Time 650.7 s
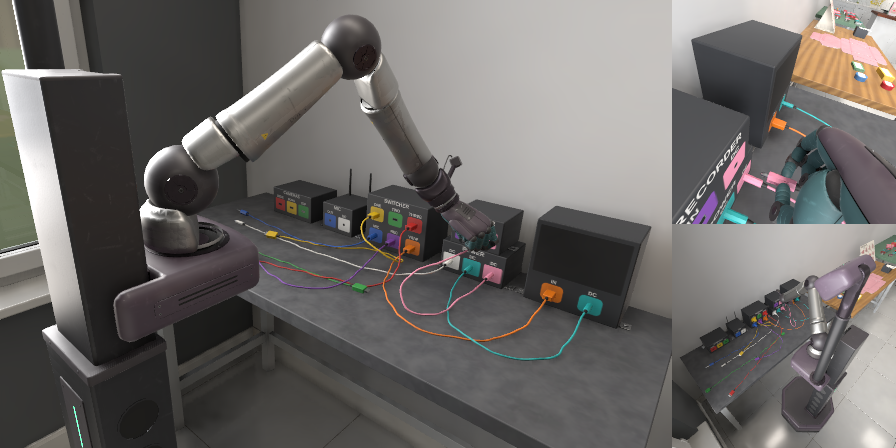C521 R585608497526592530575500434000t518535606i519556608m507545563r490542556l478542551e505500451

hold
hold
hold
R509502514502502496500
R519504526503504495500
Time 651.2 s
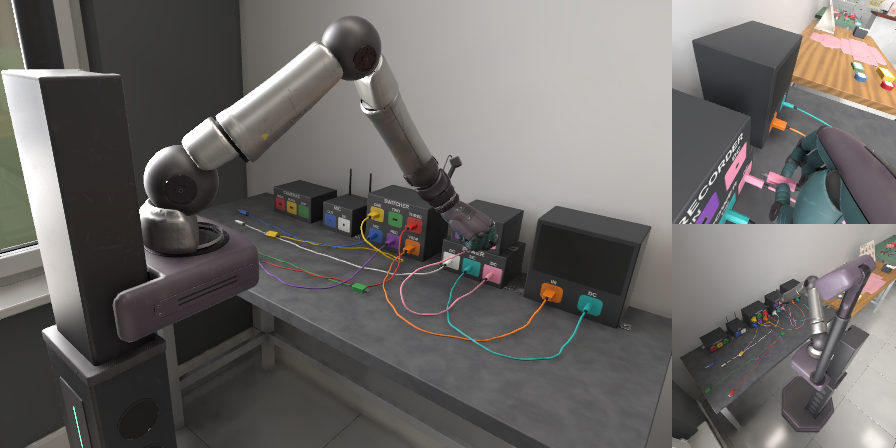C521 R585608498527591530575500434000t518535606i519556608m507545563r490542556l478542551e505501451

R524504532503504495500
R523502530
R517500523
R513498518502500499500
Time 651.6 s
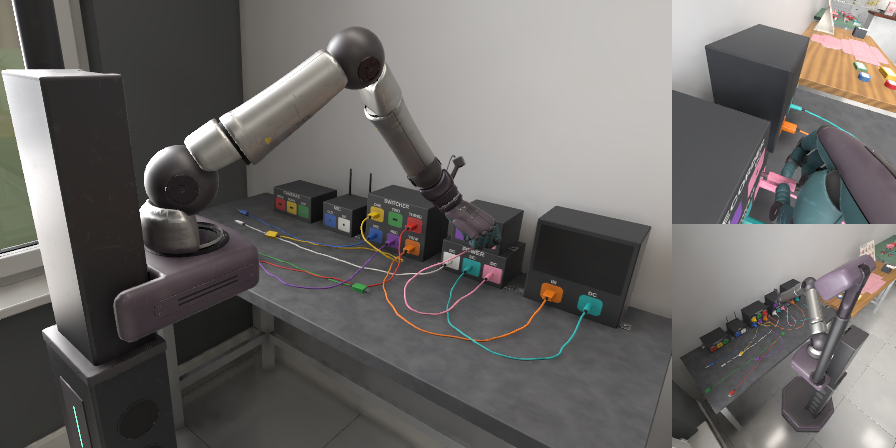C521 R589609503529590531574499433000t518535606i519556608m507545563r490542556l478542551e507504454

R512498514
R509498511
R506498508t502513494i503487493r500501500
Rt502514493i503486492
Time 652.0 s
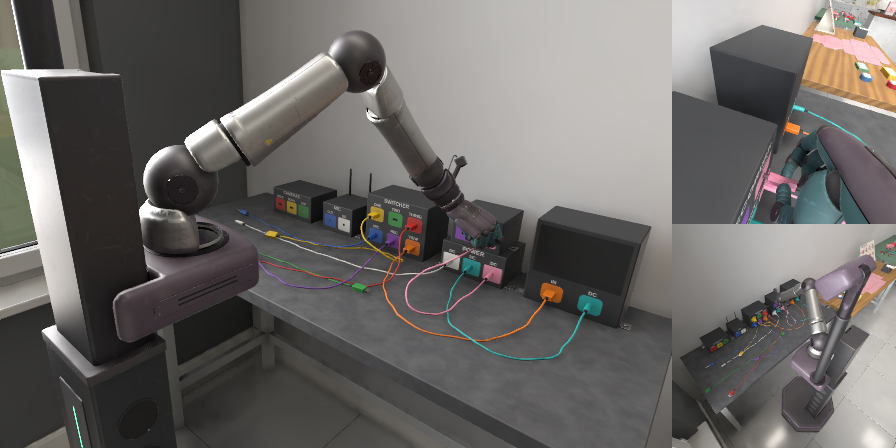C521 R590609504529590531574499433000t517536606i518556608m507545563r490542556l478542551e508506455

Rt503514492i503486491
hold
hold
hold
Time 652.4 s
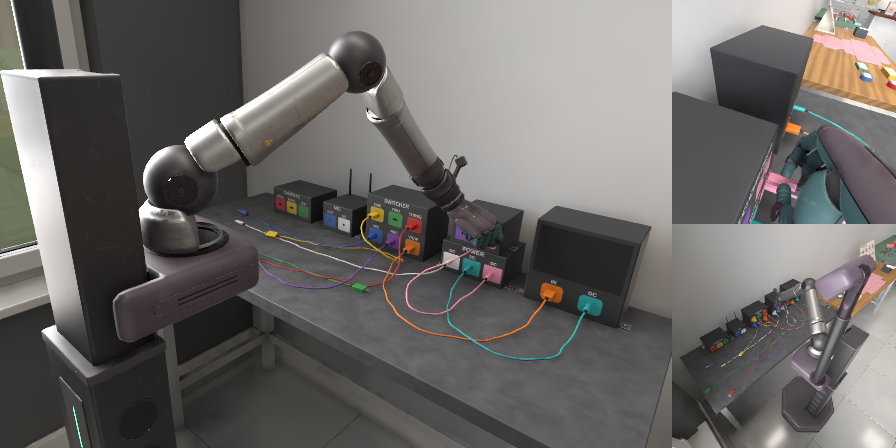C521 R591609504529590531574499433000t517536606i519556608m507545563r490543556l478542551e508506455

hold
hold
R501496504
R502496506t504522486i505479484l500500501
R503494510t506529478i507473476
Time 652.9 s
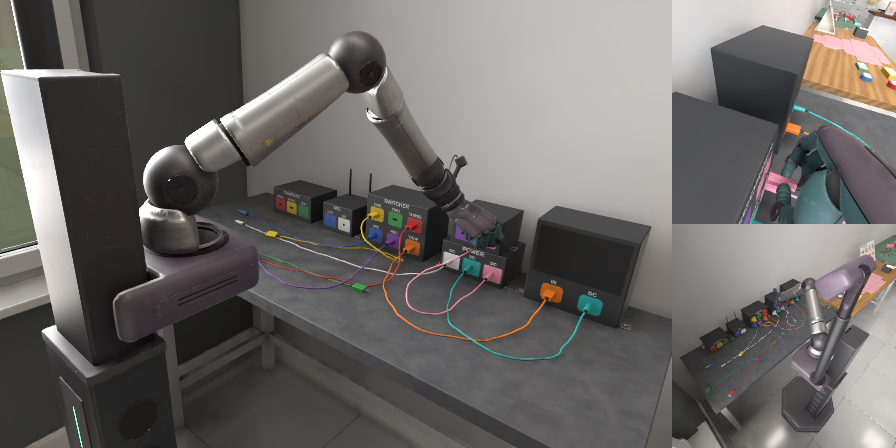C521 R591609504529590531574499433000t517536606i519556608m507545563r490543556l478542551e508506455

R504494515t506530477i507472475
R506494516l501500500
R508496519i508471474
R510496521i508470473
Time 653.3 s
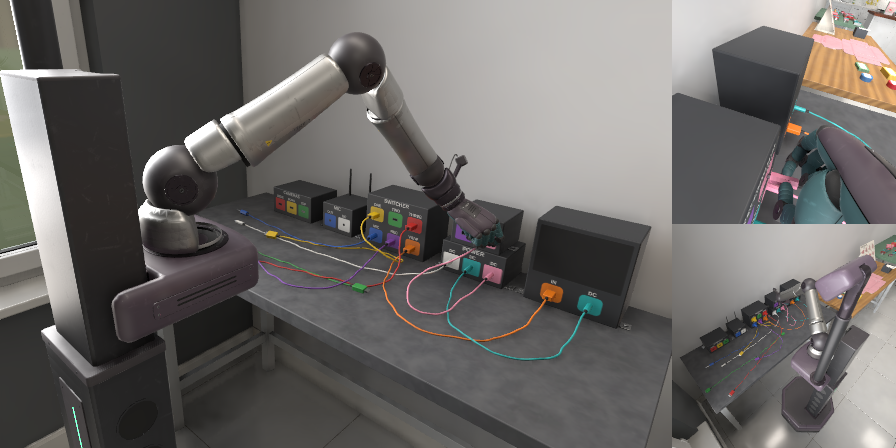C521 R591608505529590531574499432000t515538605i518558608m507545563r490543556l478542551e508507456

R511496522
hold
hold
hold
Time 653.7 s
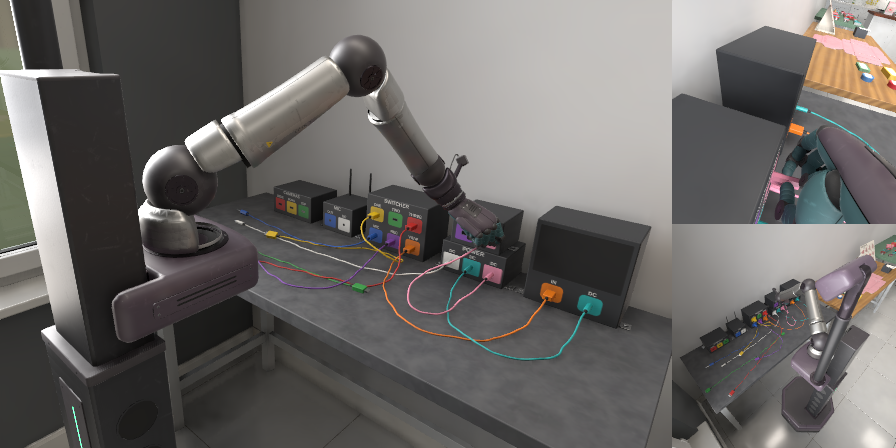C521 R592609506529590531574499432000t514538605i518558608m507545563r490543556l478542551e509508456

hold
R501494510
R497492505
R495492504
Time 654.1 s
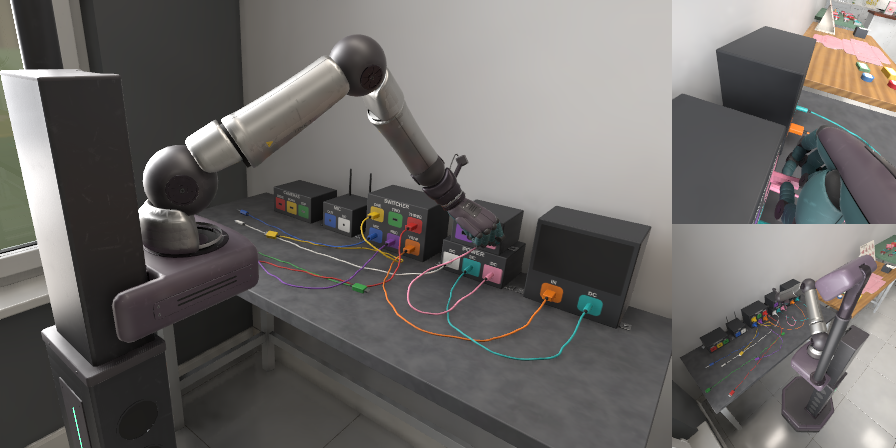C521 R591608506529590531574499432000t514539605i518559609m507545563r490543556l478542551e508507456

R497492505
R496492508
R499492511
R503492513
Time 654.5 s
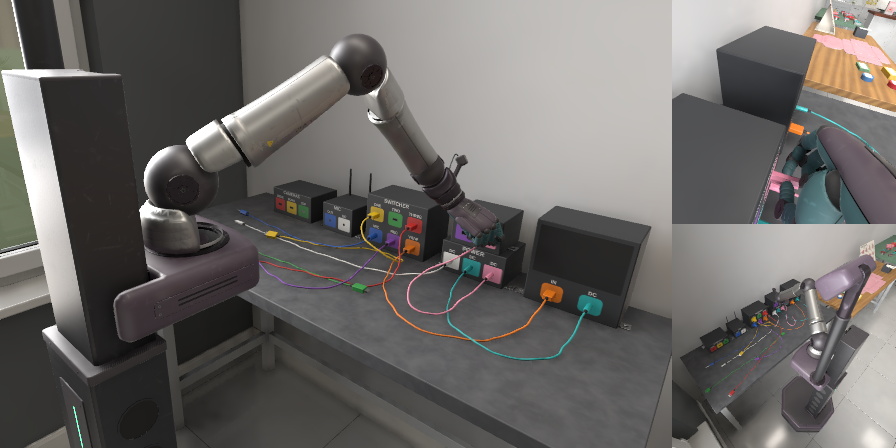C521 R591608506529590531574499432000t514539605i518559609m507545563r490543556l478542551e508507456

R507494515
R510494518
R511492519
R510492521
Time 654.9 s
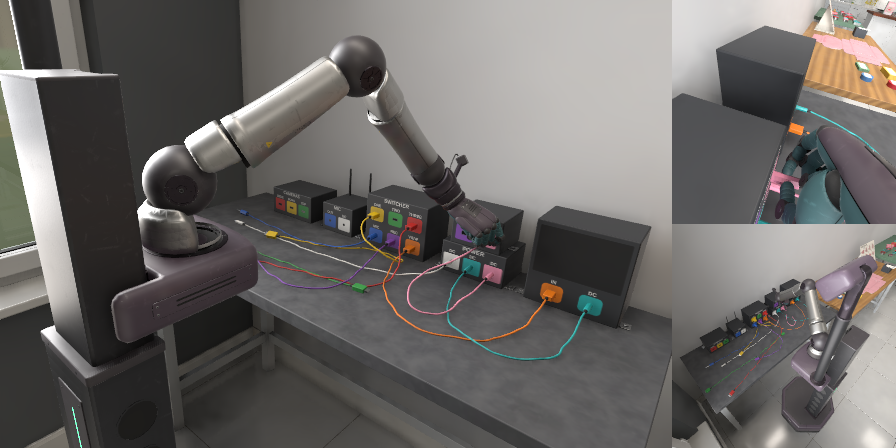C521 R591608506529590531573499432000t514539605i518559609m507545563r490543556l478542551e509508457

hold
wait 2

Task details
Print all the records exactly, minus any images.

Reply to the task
Time 650.7 s
C521 R585608497526592530575500434000t518535606i519556608m507545563r490542556l478542551e505500451

hold
hold
hold
R509502514502502496500
R519504526503504495500
Time 651.2 s
C521 R585608498527591530575500434000t518535606i519556608m507545563r490542556l478542551e505501451

R524504532503504495500
R523502530
R517500523
R513498518502500499500
Time 651.6 s
C521 R589609503529590531574499433000t518535606i519556608m507545563r490542556l478542551e507504454

R512498514
R509498511
R506498508t502513494i503487493r500501500
Rt502514493i503486492
Time 652.0 s
C521 R590609504529590531574499433000t517536606i518556608m507545563r490542556l478542551e508506455

Rt503514492i503486491
hold
hold
hold
Time 652.4 s
C521 R591609504529590531574499433000t517536606i519556608m507545563r490543556l478542551e508506455

hold
hold
R501496504
R502496506t504522486i505479484l500500501
R503494510t506529478i507473476
Time 652.9 s
C521 R591609504529590531574499433000t517536606i519556608m507545563r490543556l478542551e508506455

R504494515t506530477i507472475
R506494516l501500500
R508496519i508471474
R510496521i508470473
Time 653.3 s
C521 R591608505529590531574499432000t515538605i518558608m507545563r490543556l478542551e508507456

R511496522
hold
hold
hold
Time 653.7 s
C521 R592609506529590531574499432000t514538605i518558608m507545563r490543556l478542551e509508456

hold
R501494510
R497492505
R495492504
Time 654.1 s
C521 R591608506529590531574499432000t514539605i518559609m507545563r490543556l478542551e508507456

R497492505
R496492508
R499492511
R503492513
Time 654.5 s
C521 R591608506529590531574499432000t514539605i518559609m507545563r490543556l478542551e508507456

R507494515
R510494518
R511492519
R510492521
Time 654.9 s
C521 R591608506529590531573499432000t514539605i518559609m507545563r490543556l478542551e509508457

hold
wait 2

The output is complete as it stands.